The European Central Bank has cut its main interest rate to 0 percent from 0.05 percent, in a surprise move aimed at boosting eurozone economies.
The bank, known as the ECB, said on Thursday that it will expand its asset-buying programme and will increase its monthly bond purchases from €60bn to €80bn ($67bn-$89bn), pushing more newly printed money into the economy.
The bolder-than-expected stimulus package also included a reduction in the interest rate on deposits held by banks at the ECB to minus 0.4 percent, from minus 0.3 percent.
The scheme also includes long-term cheap loans of up to four years to help support banks.

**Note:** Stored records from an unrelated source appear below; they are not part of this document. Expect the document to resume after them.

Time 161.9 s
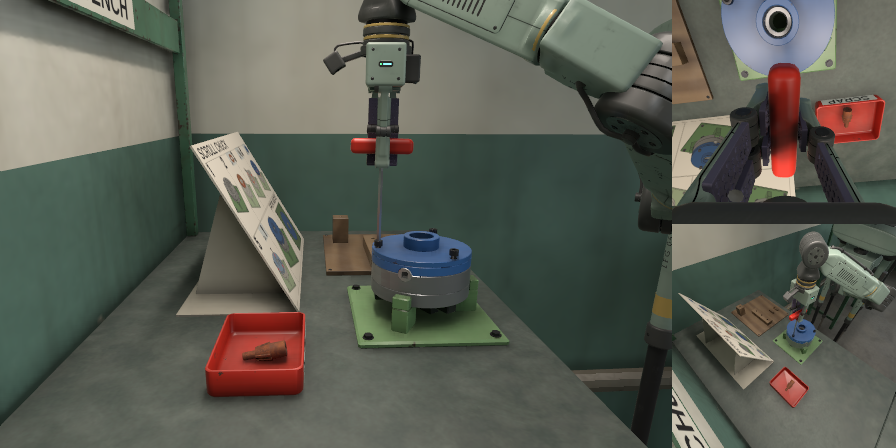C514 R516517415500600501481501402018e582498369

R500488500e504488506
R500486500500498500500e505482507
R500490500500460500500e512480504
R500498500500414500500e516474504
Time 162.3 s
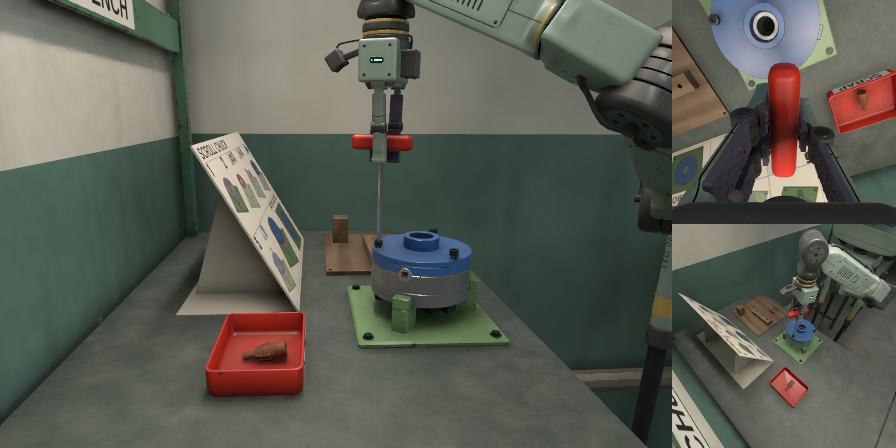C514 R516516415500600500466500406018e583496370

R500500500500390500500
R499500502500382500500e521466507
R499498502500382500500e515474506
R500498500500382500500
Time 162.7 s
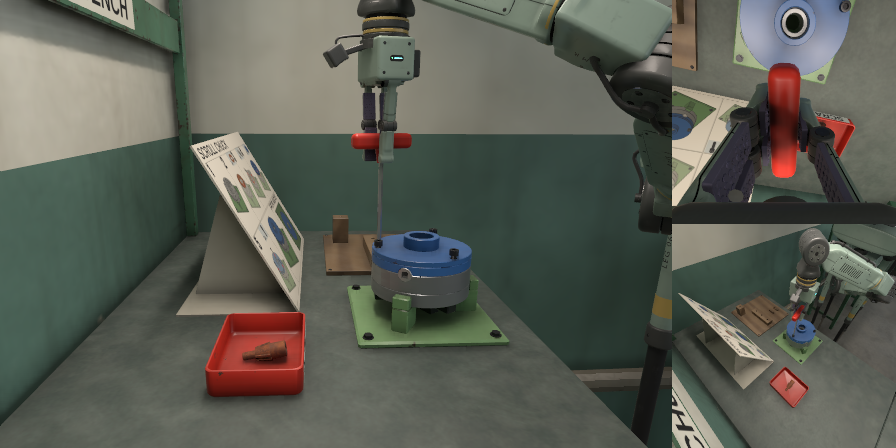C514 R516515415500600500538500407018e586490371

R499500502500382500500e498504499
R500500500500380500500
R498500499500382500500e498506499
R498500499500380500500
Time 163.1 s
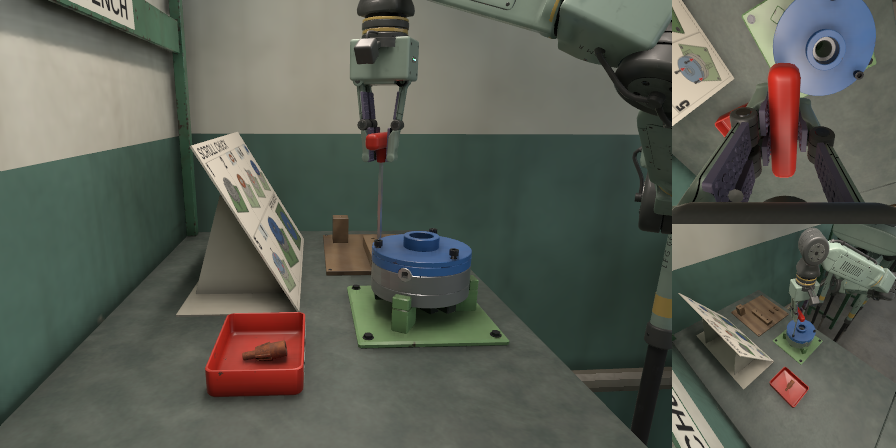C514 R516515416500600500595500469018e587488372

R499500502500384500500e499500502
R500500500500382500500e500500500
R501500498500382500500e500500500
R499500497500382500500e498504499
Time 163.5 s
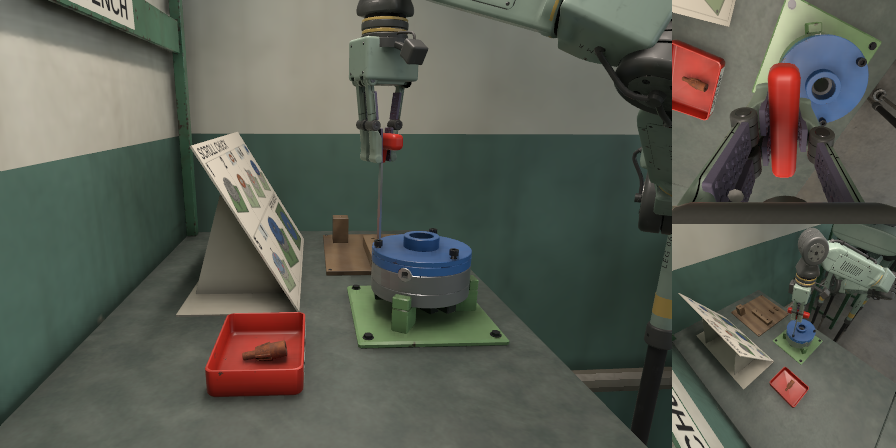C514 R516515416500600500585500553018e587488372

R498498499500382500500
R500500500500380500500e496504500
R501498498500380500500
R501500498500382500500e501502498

Mario Draghi, the ECB president, said the measures would "reinforce" the momentum of the eurozone economic recovery and "accelerate" the return of inflation to close to, but below, 2 percent.
Yet, European stocks markets closed sharply lower as investors appearred unconvinced by the stimulus measures.
In Germany, DAX ended the day down by 2.3 percent after initially rising on the ECB announcement, while France's CAC 40 fell by 1.7 percent.
The euro, which tends to weaken with more stimulus, was 1.6 percent higher at $1.1172, having earlier tanked by 1.2 percent.

Lending push

The negative rate on deposits - in essence, a tax on bank's excess funds - is aimed at pushing banks to lend rather than leave money at the central bank.
More lending would promote growth and push up inflation from a worryingly low annual rate of minus 0.2 percent.
The rate cut and the other measures to expand stimulus underline how far the ECB sees itself from achieving its goal of inflation of just under 2 percent.
Low or negative inflation has raised fears that Europe may become stuck in deflation, in which stagnant prices weigh on wages, investment and economic growth for years.


Draghi, judged to have disappointed markets in December with stimulus measures below expectations, said more action was needed because the eurozone recovery risked being dampened by the slow-down in emerging markets.
"With today's comprehensive package of monetary policy decisions, we are providing substantial monetary stimulus to counteract heightened risks to the ECB's price-stability objective," he told a news conference.
Yet, Laith Khalaf, senior analyst at stockbrokers Hargreaves Lansdown, said it was hard to see how even lower interest rates and an increase in the bond-buying programme can been seen as a positive development.
He says that the fact the ECB is "still pursuing such extreme monetary policy paints a depressing picture of the European economy".
Khalaf added that the markets "are beginning to question what central banks have left in the locker if the global economy slips back towards recession".